Participant observation in statistics classes (Steve Fienberg interview)

CMU professor Steve Fienberg has a nice recent interview at Statistics Views.

He brings up great nuggets of stats history, including insights into the history and challenges of Big Data. I also want to read his recommended books, especially Fisher’s Design of Experiments and Raiffa & Schlaifer’sApplied Statistical Decision Theory. But my favorite part was about involving intro stats students in data collection:

One of the things I’ve been able to do is teach a freshman seminar every once in a while. In 1990, I did it as a class in a very ad hoc way and then again in 2000, and again in 2010, I taught small freshman seminars on the census. Those were the census years, so I would bring real data into the classroom which we would discuss. One of the nice things about working on those seminars is that, because I personally knew many of the Census Directors, I was able to bring many of them to class as my guests. It was great fun and it really changes how students think about what they do. In 1990, we signed all students up as census enumerators and they did a shelter and homeless night and had to come back and describe their experiences and share them. That doesn’t sound like it should belong in a stat class but I can take you around here at JSM and introduce you to people who were in those classes and they’ve become statisticians!

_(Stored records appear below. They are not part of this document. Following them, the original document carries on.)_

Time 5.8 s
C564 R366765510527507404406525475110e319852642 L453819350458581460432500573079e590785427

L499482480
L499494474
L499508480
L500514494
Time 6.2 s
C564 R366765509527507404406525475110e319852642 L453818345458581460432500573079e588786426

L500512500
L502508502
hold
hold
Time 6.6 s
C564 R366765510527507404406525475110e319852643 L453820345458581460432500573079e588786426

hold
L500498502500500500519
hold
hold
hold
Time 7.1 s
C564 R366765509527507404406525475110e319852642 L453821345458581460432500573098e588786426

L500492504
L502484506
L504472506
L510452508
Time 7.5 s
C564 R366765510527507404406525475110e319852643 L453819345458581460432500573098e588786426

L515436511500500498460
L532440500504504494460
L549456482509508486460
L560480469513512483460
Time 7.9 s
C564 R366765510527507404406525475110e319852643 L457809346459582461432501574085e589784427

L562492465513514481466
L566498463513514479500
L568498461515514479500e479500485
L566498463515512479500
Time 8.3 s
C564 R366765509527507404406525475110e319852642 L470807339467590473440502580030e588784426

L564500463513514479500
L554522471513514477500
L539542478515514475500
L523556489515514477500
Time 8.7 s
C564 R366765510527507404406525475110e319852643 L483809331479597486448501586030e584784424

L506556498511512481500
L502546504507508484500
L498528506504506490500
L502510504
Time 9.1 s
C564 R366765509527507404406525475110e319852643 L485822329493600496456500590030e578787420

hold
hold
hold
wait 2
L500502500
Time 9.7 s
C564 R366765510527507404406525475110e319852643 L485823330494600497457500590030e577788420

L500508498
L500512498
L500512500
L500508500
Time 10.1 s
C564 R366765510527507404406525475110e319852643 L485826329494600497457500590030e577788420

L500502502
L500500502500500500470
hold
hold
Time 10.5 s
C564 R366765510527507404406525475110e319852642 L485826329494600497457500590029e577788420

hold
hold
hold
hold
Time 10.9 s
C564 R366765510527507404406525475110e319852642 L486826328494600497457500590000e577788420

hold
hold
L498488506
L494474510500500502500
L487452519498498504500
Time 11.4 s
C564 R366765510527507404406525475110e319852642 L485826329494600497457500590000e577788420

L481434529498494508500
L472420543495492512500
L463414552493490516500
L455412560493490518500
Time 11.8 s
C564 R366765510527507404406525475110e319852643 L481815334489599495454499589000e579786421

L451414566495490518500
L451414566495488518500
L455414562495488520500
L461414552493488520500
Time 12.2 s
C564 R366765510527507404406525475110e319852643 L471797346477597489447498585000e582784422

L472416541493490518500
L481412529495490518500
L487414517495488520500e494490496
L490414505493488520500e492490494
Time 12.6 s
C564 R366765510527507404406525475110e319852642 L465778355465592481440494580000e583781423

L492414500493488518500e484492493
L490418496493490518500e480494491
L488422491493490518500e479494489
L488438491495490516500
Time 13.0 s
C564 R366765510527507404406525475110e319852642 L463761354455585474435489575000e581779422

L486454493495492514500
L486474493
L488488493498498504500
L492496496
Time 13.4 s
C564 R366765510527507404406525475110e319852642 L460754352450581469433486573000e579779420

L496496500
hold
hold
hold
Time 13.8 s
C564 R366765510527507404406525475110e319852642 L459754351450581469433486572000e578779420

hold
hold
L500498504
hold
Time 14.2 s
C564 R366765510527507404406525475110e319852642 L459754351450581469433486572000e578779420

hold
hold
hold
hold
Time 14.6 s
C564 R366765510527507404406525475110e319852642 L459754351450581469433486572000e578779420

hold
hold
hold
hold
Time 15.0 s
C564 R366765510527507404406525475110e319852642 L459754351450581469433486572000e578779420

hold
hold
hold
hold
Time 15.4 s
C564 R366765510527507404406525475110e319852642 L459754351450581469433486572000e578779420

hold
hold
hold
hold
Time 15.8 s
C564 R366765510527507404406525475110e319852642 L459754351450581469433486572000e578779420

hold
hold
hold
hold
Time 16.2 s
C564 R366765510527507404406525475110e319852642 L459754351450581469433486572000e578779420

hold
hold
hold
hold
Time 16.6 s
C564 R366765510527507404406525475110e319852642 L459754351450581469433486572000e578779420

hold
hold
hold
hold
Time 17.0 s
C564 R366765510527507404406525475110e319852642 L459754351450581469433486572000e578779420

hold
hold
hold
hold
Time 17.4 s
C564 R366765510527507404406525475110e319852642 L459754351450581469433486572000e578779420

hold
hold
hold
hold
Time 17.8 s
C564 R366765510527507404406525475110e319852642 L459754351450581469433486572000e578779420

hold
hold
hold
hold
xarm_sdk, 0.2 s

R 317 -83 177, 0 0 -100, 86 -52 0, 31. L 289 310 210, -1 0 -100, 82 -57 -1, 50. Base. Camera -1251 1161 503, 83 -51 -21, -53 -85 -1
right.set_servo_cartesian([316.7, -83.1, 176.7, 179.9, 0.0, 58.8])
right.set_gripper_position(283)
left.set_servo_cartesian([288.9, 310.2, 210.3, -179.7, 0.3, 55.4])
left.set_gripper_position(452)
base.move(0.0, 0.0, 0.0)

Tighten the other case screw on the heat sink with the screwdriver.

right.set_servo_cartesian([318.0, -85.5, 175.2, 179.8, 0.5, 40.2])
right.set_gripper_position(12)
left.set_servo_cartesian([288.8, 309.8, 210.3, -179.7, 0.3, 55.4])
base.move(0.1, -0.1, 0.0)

What a great teaching idea 🙂 It reminds me of discussions in an anthropology class I took, where we learned about participant observation and communities of practice. Instead of just standing in a lecture hall talking about statistics, we’d do well to expose students to real-life statistical work “in the field”—not just analysis, but data collection too. I still feel strongly that data collection/generation is the heart of statistics (while data analysis is just icing on the cake), and Steve’s seminar is a great way to hammer that home.